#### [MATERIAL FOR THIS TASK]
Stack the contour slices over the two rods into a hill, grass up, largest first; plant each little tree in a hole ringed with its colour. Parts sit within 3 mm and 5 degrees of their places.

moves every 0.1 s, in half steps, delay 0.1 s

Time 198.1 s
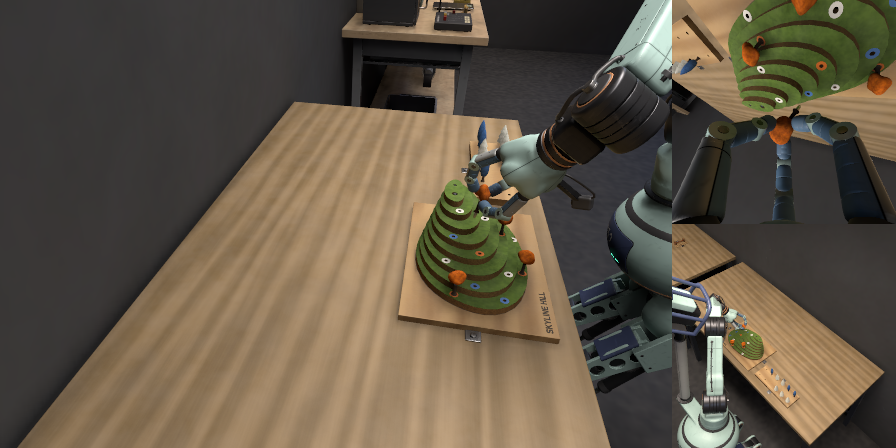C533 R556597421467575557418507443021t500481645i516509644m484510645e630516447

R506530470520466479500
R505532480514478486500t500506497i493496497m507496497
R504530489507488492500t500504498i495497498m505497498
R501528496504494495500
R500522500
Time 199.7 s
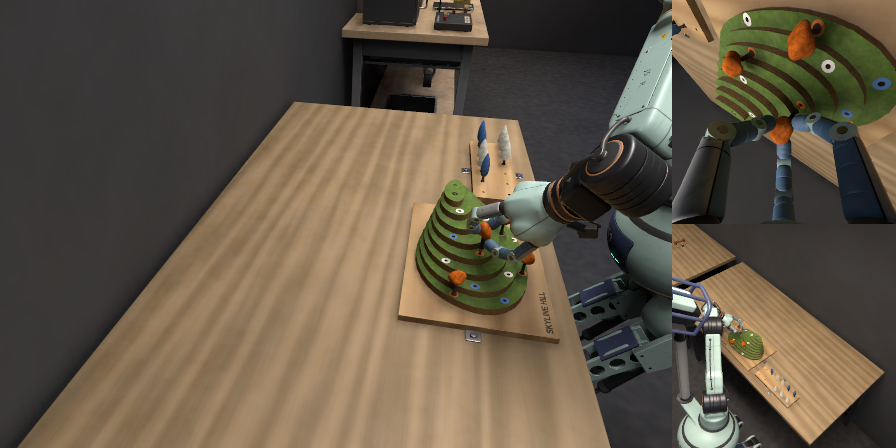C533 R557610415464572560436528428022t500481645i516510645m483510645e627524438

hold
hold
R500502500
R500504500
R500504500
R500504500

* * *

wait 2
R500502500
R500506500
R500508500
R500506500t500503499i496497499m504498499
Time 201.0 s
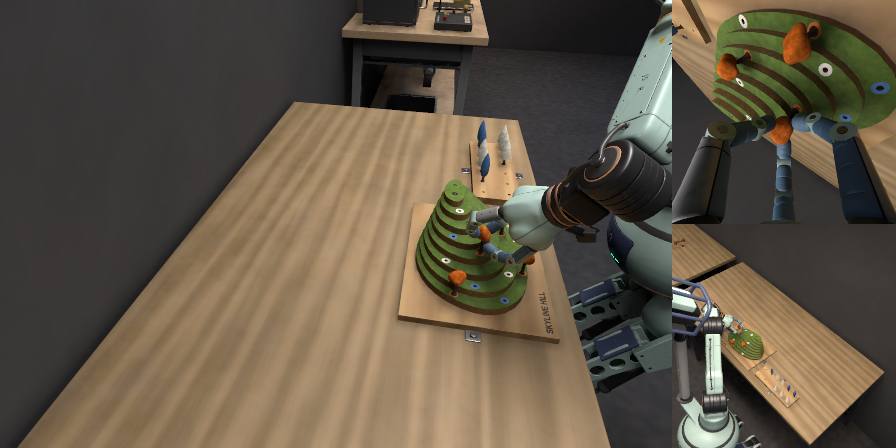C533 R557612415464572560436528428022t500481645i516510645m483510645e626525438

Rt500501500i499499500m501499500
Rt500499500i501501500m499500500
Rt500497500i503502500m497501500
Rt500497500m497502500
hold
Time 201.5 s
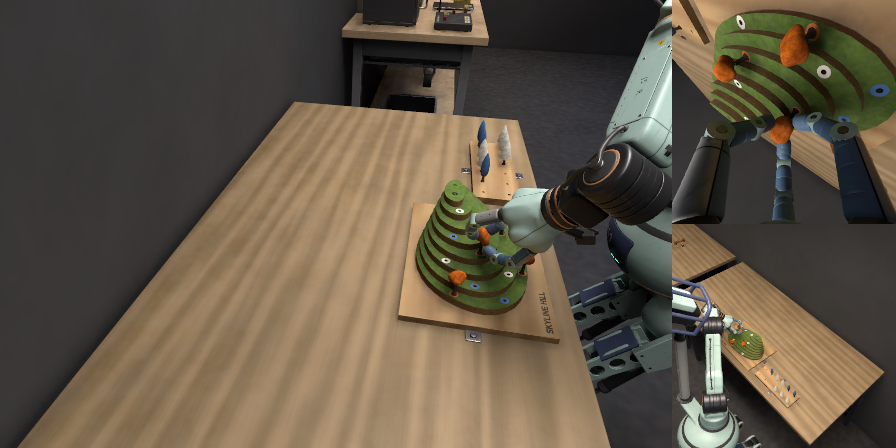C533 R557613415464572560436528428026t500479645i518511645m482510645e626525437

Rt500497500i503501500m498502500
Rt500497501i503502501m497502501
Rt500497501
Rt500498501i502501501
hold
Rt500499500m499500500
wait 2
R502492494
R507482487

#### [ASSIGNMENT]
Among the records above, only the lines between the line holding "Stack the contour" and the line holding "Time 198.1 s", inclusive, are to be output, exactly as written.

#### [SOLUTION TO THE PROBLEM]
Stack the contour slices over the two rods into a hill, grass up, largest first; plant each little tree in a hole ringed with its colour. Parts sit within 3 mm and 5 degrees of their places.

moves every 0.1 s, in half steps, delay 0.1 s

Time 198.1 s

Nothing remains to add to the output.